ISSUE #9 | Full Story, "Ahead of Dragons"
WRITTEN BY DAVID BUSBOOM, AS SEEN IN PLANET SCUMM ISSUE #9
I’ve been trailing Doc Hausen for nearly a month. According to the information from Uncle Linnie, he’s built something in Utah that’ll bring a whole swarm of dragons down on his head. Good thing they can only read each other’s minds.

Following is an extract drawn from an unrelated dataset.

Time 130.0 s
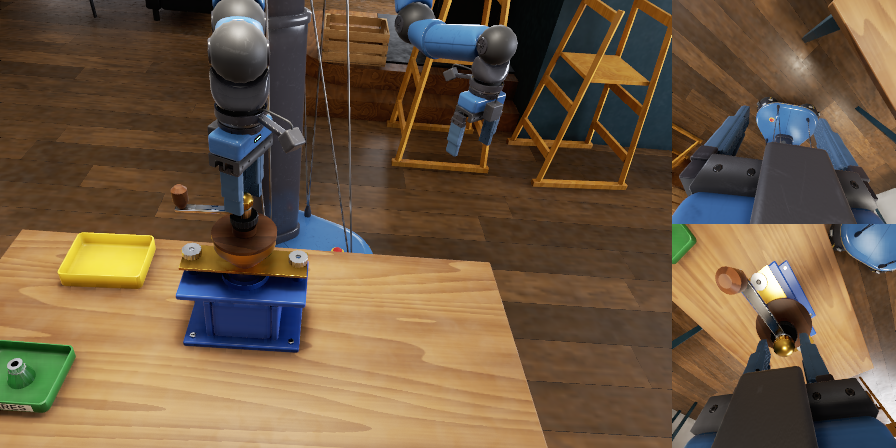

He’s headed east and laying low. I miss him by about five hours in Chicago and spend the morning going around to all the ticket officers, getting chummy with agents. Finally find out Hausen bought a ticket to Champaign, Illinois, so I fan on down there and cool. No dragon city hovering over this county.
I spot Hausen in the third joint I check. He matches Uncle Linnie’s photo: big man with a round, cheery face and smooth skin, very pink in person. His mouth is loose and wet and his eyes are light blue. I think his eyes are the smallest I’ve ever seen.
He’s kept the nature of his invention pretty close to his vest, but luck is the only thing that’s kept him alive. He looks scared, drinking lemonade with an electro-sword on his belt like a fat-handled wakizashi.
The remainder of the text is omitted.